Lanka Newspapers

Sri Lanka News Updates with Discussions

Sri Lankan News & Discussions

Sri Lanka News - Updated Every 15 Minutes


Return to LNP


Fitch assigns `AAA` rating to Dialog Telekom
Tuesday, 4 October 2005 - 2:58 AM SL Time

Fitch Ratings Lanka Ltd said yesterday assigned Dialog Telekom Ltd., (Dialog) a Senior Unsecured Long-term rating of `AAA (sri)`.

The Rating Outlook is Stable.

AAA (sri) credit ratings denote the lowest expectation of credit risk. This rating is assigned only in the case of exceptionally strong capacity for timely payment of financial commitments. This capacity is highly unlikely to be adversely affected by foreseeable events.

Dialog`s rating reflects its position as Sri Lanka`s leading mobile operator (with c.60% market share as at end-1H05) with strong brand recognition and, as well as its robust operating performance, sound margins, strong cash generation and adequate liquidity.

The strong track record of the key management and operational (and if necessary financial) benefits derived from its strong dominant parent, Telekom Malaysia Berhad ('TM', rated `A-` internationally by Fitch) are considered positively.

The rating also takes into account credit concerns such as the evolving regulatory framework, the intensifying competitive environment and a substantial increase in capex leading to negative free-cash flow generation (after dividends and capex) in the short-term.

Despite being the last of the four mobile operators to commence operations, Dialog has rapidly gained market share by successfully executing a strategy of launching operations with strong initial geographic coverage, effective branding and innovative product offerings. Its decision to commence operations with a GSM network (when all other operators were on analog systems), low fixed-line penetration and a relatively benign competitive environment - till recently, also helped the company to consolidate its position in the market. Although, the blended ARPU of Dialog has been declining as a result of the high take-off of pre-paid services (with low ARPU), the company thus far has managed to maintain, if not improve, ARPUs in both pre- and post-paid segments with innovative value-added services and attractive tariff plans. The growth potential in the mobile telephony sector remains robust with mobile and fixed-line penetration still low at c.12% and 5% respectively.

However, the competition among the operators has intensified with the rival mobile operators having migrated to GSM operations and somewhat aggressive tariff based competition. In addition, the recent launch of wireless services based on CDMA technology by the fixed-wireless operators will add pressure.

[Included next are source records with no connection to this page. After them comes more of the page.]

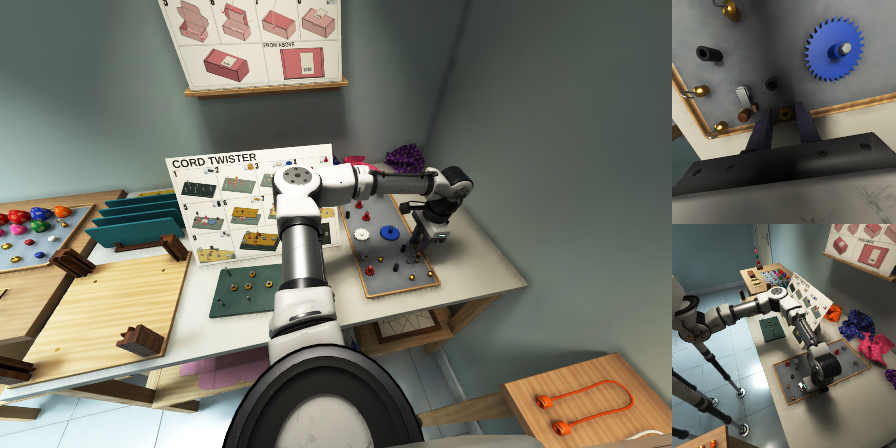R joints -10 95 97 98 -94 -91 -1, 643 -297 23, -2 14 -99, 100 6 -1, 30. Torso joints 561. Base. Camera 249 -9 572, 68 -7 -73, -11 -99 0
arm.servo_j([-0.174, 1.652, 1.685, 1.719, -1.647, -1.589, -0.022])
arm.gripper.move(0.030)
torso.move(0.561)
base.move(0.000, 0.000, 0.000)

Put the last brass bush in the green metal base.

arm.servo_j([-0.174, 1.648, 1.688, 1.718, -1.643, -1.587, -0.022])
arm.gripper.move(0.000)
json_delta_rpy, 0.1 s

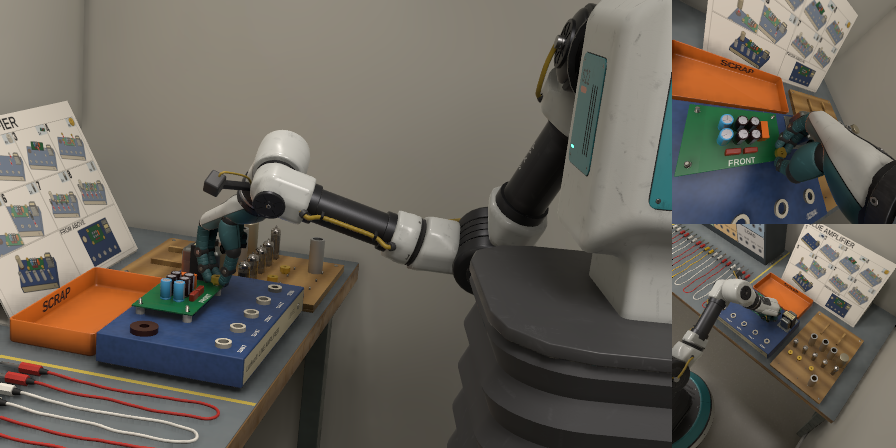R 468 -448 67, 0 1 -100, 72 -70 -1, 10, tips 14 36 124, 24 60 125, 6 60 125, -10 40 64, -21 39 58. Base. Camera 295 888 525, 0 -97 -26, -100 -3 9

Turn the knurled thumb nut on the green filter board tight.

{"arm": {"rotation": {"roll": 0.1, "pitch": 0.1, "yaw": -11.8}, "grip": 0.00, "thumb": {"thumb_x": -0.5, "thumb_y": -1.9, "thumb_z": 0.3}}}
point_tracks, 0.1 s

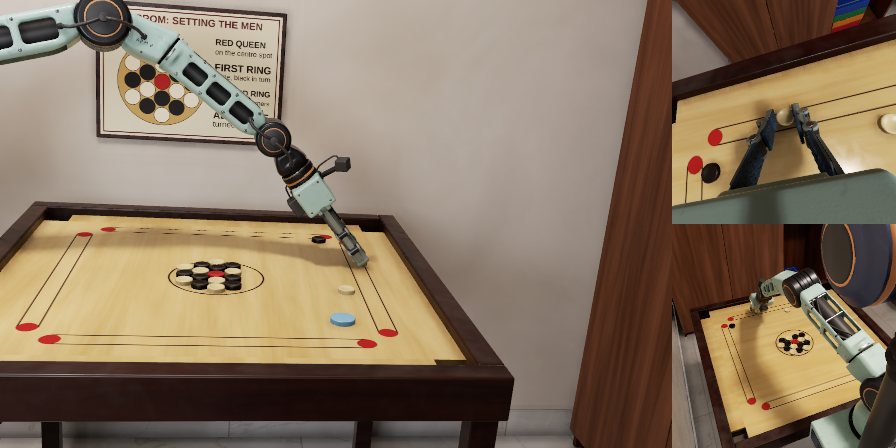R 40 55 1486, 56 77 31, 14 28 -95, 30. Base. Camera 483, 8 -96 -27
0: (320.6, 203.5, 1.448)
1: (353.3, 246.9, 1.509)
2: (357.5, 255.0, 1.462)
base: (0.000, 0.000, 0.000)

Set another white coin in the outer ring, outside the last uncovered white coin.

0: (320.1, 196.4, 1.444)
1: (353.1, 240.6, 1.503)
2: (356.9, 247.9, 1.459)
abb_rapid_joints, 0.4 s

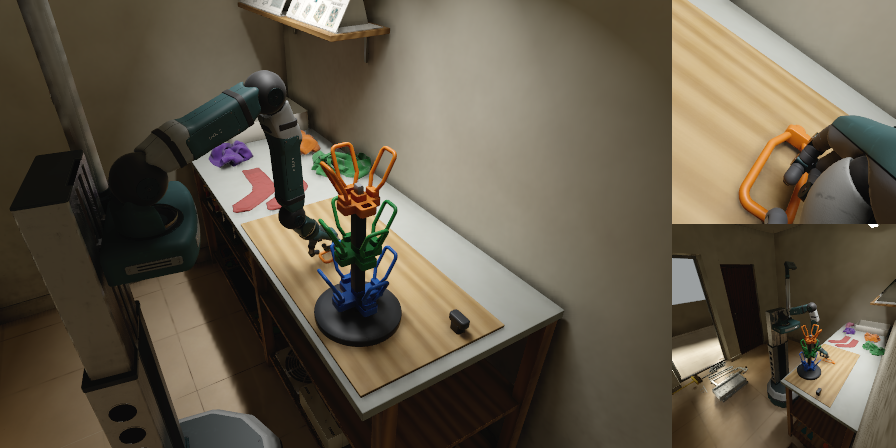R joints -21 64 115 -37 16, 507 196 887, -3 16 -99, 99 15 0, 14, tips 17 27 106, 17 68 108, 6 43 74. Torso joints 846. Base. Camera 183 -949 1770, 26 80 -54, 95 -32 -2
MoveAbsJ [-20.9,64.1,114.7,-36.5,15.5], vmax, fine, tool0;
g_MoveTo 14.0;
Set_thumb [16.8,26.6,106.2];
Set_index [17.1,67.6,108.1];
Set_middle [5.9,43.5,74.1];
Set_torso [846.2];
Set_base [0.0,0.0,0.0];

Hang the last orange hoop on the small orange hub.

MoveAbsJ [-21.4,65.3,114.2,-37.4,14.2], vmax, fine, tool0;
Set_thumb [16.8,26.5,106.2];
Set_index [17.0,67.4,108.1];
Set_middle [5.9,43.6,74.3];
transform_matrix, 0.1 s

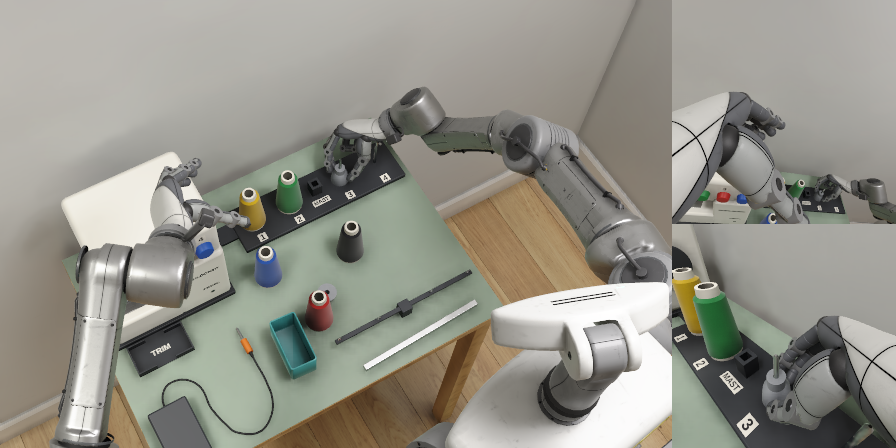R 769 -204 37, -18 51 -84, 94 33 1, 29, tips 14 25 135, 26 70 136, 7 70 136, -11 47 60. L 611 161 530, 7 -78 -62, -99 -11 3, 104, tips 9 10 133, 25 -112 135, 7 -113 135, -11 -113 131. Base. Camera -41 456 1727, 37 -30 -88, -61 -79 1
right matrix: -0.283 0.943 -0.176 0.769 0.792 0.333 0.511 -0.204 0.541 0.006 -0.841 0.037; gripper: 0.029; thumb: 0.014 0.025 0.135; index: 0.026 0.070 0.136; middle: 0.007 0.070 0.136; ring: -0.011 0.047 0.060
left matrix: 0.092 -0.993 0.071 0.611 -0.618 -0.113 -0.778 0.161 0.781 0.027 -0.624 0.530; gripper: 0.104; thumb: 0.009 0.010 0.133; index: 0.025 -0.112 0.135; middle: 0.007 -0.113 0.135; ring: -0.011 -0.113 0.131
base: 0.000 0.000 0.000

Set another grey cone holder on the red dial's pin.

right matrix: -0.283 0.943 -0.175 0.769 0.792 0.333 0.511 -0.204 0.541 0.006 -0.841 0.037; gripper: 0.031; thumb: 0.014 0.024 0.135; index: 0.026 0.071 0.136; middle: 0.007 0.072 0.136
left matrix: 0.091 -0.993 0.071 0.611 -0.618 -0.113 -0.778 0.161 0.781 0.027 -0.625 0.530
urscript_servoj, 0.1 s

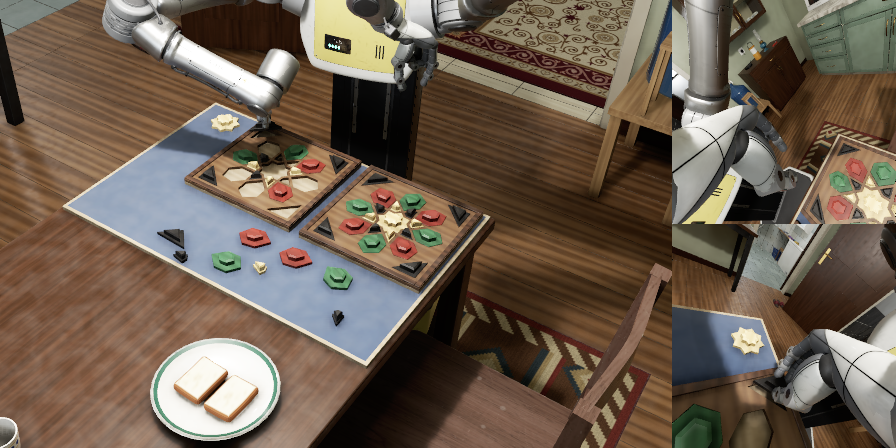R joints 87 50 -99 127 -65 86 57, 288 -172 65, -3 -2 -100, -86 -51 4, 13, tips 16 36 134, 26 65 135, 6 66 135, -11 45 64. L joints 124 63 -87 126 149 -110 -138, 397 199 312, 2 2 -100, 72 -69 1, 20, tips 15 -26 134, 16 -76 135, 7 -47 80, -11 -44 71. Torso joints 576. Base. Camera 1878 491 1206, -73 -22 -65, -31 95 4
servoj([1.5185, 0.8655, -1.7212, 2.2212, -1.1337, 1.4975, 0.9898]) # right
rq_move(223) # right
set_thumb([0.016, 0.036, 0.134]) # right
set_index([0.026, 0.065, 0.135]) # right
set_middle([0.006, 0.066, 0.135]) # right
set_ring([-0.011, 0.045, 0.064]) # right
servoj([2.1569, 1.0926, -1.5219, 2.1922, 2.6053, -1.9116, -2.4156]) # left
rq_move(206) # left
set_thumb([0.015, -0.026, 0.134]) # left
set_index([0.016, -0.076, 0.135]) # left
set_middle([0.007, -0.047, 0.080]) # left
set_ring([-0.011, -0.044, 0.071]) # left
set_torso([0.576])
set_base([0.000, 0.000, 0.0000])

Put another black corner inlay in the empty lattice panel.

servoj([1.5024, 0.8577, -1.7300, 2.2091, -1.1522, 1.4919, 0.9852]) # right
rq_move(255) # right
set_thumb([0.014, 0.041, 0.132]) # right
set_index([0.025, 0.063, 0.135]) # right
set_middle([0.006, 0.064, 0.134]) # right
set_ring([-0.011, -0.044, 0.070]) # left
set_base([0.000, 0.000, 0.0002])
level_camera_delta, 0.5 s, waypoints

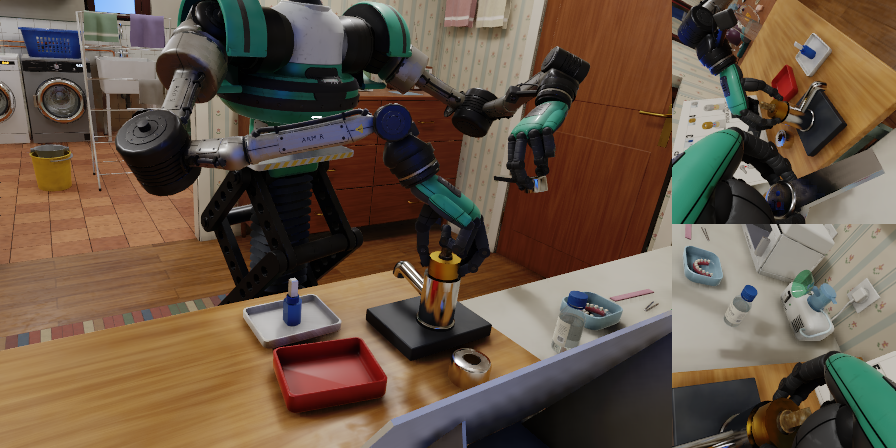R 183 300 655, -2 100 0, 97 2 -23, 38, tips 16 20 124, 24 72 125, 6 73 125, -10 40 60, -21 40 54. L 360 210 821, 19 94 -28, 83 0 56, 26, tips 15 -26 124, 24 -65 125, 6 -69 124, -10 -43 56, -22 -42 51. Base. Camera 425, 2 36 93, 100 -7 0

The possible future regulatory determinations such as CPP, unified licensing and mandatory sharing of certain telecom infrastructure could create a more competitive environment overall.

International operations are increasingly adding to Dialog`s operating performance. These include its external gateway operations and international voice termination revenues (since 2003) and leasing of international bandwidth to other operators and bulk-users. Revenue from ILD services is yet modest, but improving. International roaming accounts for c.18% of Dialog`s voice revenues and is expected to register robust growth. Owing to high capex, Dialog was free-cash flow negative till FY04 (free-cash flow generation in FY04 was LKR2.0bn). However, its key credit metrics have improved over the years with strong cash flow generation from its growing operations and size-related economies, and are currently strong for its rating as reflected by debt to total capitalisation of 37%, Gross debt to EBITDA of 0.6(x) and EBITDA to gross interest of 17(x) as at FYE04. The company would be free-cash flow negative in FY05 owing to a spike in capital expenditure. However, strong free-cash flow generation is expected once capex moderates after 2006. Although high, the dividend payments (of 40-60% of post-tax profits) appear manageable during this period of heavy investment outlay without much deterioration of the credit profile. Its liquidity position is also backed by adequate committed undrawn credit facilities and vendor financing available on telecom equipment purchases.The Stable Outlook reflects the agency`s belief that Dialog will continue to retain its pre-eminent market position (although some erosion in market share is likely in the medium-term) in the country`s growing mobile space. FRL also expects the company to maintain a robust financial profile, notwithstanding the increased capital expenditure, somewhat high dividend payouts and intensifying competition. A detailed credit analysis report is available on our free-of-charge website www.fitchratings.lk. Please register to obtain a copy.

FRL`s rating definitions, published ratings, criteria and methodologies and relevant policies and procedures are available on this website. FRL is a joint venture between Fitch Ratings, USA, International Finance Corporation Washington, Central Bank of Sri Lanka and several other leading local financial institutions. Fitch Ratings, USA is one of the three global full service credit rating agencies and rates over 85 sovereign nations, 8,000 structured finance ratings, 3,100 international banks and financial institutions and 1,300 Corporates.